KLE's English-medium CBSE school in Nippani was established in 2004.

== Tourism and attractions ==
Located 407 km (252.9 mi) from Mumbai and 166 km (103.15 mi) from Goa. Tourist sites of particular interest in or near Nippani include Ramling Mandir; Tavandi (Stavanidhi); Nipanikar Wada; Samadhi Math; Sai Mandir; and Jawahalal Nehru Lake.

Ramling Mandir is a temple dedicated to Lord Shiva. Situated in the village of Shippur 6 km (3.73 mi)from Nippani, it is believed to be held from Ramayan Yug. Beside its location, which is at the centre of Shippur Hill, it has regular and fresh water sources for the entire year. The temple hosts a feast in the Hindu month of Shravan during the monsoon season.

Tavandi (Stavanidhi), located 5 km (3.11 mi) from Nippani, has four Jain temples. The huge idol of Brahmadev draws people from all social sectors. There is a temple dedicated to Devi Padmavati between the main road and the Tirth Temple. The main temple at Stavanidhi has three Vedis. The first chaitya is dedicated to Bhagwan Surparsvanath, with an idol of Bhagwan Rishabdev of 11 A.D. In the second chaitya is an idol of Bhagwan Parsvanath, known as Navkhand ( "nine pieces"), as well as idols of Yaksha Brahmadev and Devi Padmavati. The third chaitya is dedicated to Yaksha Brahmadev which has a huge idol of Sindoori colour. On the temple's upper storey is a Shassterakut and Chamukha. The images in Kayotsang posture of Bhagwan Neminath, Baghwan Adinath, Bhagwan Parsvanath and Bhagwan Mahavir in Padmasan as Mulnayak are also installed here. A fair is organised in the month of January on the night of Amavasya.

Visitors can stroll into the Nipanikar Wada and view the 19th century wall paintings. Around 4 km (2.49 mi) from Nippani in a village boundary called Shirgupping is a well-preserved aqueduct built by the founder of the city of Nippani H.H. Shrimant, Siddhoji raje Naik Nimbalkar, Nippankar Sarlashkar Desai Sarkar. This water channel is an engineering marvel of 19th centuries water system that served the city for a century, famous among locals by the name "Udatya Bambache Pani". The aqueduct is location and the storage in city is around 5 km (3.11 mi), water root still can be traced by chimney locally known as Udate Bamb.

The Ambhabai Mandir, situated in Mamdapur, is a temple dedicated to Lord Ambhabai.

== Transportation ==
Road

Nippani is connected by road via National Highways 48 (now part of the Golden Quadrilateral connecting Delhi, Haryana, Rajasthan, Gujarat, Maharashtra, Karnataka, and Tamil Nadu).

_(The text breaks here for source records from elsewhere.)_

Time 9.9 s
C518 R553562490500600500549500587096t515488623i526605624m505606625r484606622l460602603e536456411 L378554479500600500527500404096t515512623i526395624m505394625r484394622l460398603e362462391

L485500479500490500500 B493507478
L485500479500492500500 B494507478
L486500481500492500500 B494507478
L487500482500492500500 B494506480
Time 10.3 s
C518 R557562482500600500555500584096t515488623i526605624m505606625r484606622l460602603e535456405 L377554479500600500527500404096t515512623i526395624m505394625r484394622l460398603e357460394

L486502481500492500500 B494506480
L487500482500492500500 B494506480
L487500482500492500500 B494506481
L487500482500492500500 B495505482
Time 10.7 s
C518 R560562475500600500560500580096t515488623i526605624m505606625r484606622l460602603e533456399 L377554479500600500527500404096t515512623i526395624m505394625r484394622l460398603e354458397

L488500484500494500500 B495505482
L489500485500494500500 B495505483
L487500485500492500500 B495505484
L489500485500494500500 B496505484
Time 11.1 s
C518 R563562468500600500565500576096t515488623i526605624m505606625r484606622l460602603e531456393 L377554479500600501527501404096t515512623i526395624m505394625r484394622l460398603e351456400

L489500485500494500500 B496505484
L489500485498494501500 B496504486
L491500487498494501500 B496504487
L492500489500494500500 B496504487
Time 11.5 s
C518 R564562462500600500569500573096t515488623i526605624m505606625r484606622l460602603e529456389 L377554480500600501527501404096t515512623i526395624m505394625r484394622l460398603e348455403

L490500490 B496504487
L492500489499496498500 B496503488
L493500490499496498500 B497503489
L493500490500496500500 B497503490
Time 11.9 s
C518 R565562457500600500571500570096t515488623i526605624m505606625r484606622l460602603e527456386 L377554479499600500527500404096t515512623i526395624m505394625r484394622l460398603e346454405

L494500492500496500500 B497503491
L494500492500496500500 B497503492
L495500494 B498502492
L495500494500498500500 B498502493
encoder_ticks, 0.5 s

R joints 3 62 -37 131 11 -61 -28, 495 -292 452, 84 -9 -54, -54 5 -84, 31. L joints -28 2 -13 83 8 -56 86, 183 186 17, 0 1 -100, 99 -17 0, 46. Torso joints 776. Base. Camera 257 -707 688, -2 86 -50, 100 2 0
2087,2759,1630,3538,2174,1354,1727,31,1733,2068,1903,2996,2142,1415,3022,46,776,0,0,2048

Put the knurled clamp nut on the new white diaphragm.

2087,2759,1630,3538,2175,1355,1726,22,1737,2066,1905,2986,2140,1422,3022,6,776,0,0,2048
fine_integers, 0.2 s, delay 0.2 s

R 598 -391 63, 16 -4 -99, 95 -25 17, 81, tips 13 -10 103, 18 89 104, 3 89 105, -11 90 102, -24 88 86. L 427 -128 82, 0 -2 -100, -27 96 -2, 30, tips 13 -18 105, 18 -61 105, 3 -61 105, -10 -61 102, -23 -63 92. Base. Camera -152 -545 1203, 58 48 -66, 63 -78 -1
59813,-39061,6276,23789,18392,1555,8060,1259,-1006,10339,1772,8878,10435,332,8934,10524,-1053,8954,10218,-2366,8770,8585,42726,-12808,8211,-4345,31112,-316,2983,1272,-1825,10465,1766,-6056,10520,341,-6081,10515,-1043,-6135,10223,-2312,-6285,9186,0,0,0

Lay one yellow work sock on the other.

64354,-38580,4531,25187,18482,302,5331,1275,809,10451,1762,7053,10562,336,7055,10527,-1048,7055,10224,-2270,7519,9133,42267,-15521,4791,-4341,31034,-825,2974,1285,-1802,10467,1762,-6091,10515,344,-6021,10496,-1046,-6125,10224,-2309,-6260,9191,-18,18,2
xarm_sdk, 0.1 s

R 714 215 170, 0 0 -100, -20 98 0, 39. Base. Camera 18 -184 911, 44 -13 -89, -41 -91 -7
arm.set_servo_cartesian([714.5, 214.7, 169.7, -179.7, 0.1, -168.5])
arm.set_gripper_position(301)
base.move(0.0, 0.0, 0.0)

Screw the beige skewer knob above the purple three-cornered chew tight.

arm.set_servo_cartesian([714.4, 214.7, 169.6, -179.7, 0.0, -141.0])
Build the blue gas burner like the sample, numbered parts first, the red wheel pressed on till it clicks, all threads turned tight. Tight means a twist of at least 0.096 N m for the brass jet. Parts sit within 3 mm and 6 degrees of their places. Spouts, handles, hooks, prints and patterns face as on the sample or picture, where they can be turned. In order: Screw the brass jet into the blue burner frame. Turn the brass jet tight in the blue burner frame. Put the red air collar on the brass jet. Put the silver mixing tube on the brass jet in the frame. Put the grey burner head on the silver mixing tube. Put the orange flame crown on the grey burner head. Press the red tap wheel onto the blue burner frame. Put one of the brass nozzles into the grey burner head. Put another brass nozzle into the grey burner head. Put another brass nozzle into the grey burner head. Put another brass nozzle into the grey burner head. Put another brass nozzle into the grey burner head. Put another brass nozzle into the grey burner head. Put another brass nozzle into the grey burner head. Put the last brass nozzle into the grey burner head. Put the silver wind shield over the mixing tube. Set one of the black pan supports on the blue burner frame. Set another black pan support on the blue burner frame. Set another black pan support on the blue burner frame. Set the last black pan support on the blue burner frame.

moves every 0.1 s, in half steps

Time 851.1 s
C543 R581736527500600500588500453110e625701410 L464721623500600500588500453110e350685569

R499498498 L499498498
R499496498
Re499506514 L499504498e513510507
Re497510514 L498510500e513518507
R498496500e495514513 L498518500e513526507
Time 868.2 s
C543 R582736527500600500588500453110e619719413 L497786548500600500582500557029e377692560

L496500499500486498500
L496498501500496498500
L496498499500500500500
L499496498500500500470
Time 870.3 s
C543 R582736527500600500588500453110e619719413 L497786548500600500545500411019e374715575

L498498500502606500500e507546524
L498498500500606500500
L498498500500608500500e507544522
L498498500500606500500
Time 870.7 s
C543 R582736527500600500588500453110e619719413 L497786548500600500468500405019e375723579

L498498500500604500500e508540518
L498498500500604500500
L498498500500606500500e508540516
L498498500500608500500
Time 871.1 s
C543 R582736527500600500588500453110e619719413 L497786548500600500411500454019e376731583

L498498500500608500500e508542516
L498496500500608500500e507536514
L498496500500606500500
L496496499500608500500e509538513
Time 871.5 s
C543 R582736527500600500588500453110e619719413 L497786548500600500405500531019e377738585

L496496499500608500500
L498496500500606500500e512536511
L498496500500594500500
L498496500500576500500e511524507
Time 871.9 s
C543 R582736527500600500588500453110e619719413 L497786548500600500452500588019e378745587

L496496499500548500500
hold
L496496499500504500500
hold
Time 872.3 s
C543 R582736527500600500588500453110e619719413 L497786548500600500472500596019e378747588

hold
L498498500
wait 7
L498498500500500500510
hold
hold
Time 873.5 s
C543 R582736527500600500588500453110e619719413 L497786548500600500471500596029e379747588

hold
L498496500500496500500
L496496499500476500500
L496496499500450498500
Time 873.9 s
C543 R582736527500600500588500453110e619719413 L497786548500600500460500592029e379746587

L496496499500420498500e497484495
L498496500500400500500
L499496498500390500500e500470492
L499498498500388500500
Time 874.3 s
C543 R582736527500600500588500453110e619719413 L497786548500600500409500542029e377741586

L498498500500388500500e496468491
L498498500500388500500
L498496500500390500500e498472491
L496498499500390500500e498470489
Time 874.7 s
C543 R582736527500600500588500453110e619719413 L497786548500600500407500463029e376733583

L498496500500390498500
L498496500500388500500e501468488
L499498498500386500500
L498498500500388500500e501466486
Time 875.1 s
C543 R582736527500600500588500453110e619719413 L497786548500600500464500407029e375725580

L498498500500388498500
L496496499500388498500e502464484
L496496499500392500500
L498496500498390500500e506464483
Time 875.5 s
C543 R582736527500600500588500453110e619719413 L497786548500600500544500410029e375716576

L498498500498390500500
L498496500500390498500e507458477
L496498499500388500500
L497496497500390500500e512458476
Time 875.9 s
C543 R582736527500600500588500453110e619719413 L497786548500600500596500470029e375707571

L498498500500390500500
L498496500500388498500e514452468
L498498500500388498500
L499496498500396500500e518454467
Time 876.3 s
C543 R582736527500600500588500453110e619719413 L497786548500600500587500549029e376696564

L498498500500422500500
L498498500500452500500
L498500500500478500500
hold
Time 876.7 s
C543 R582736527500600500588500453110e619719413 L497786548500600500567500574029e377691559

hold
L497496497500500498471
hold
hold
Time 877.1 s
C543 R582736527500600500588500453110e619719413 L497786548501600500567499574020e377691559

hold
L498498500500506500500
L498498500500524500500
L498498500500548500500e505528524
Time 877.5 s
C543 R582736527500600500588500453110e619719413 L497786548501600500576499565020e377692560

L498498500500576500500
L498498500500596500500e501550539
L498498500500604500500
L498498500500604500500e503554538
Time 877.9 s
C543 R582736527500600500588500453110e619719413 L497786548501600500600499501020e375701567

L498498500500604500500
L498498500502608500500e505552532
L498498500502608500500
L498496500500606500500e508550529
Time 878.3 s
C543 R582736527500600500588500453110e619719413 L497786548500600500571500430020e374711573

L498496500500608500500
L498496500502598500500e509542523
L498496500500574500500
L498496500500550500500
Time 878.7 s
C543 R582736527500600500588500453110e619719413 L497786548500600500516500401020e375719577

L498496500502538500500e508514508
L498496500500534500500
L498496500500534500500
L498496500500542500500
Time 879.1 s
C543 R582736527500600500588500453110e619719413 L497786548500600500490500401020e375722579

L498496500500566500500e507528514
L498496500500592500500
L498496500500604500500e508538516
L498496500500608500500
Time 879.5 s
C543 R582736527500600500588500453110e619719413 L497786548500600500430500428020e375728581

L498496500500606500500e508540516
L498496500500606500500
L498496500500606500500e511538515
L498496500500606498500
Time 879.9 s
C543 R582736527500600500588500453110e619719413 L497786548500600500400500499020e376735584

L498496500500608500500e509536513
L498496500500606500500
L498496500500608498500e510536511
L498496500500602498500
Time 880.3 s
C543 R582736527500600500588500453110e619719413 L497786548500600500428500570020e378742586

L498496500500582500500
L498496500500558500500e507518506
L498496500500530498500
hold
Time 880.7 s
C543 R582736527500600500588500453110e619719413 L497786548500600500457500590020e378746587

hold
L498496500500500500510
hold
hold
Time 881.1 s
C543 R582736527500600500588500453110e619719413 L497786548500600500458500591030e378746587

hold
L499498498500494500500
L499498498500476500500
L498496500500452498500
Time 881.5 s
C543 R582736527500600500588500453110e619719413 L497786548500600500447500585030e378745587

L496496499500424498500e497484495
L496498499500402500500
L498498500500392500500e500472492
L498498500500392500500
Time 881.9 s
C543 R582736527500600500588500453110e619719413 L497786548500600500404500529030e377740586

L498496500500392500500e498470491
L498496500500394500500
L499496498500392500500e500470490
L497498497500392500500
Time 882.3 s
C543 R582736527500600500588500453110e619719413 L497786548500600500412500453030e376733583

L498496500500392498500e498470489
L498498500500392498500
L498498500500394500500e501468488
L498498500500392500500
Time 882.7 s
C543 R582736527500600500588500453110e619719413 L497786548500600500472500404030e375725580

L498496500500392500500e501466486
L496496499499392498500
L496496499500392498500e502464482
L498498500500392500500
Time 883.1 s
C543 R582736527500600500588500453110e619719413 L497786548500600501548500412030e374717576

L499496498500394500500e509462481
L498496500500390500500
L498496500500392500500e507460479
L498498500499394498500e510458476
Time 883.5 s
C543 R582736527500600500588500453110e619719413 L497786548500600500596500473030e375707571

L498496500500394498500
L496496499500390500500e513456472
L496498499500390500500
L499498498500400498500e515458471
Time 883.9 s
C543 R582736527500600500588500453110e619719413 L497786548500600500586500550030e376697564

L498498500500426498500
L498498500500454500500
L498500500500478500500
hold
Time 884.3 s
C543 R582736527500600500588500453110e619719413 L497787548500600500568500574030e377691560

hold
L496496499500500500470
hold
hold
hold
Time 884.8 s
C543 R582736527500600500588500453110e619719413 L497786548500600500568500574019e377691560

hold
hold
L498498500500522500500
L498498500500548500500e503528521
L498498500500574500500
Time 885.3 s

The North Western Karnataka Road Transport Corporation runs buses to all corners of Karnataka and to neighbouring states. There are also many prominent private bus companies providing services to all major destinations in Karnataka and surrounding states. KSRTC services almost all villages in Karnataka: 92% of the villages (6,743 out of 7,298 villages) and 44% of the villages in other areas (6,743 out of 7,298). KSRTC operates 6,463 schedules per day, covering an effective distance of 23.74 lakh km (1.457 million mi) with a total fleet of 7,599 buses and transporting, on average, 24.57 lakh (2.457 million) passengers per day.

Rail

A new rail track for Belagavi-Karad via Nippani announced in 2016 was to pass through Nippani and ensure rail connectivity to the town.

==Politics==
Nippani is an Assembly constituency in Chikkodi Lok Sabha constituency. Shashikala Annasaheb Jolle is the MLA of Nippani and Priyanka Satish Jarkiholi is the MP from the Chikkodi Lok Sabha seat as of the 2024 Indian general elections.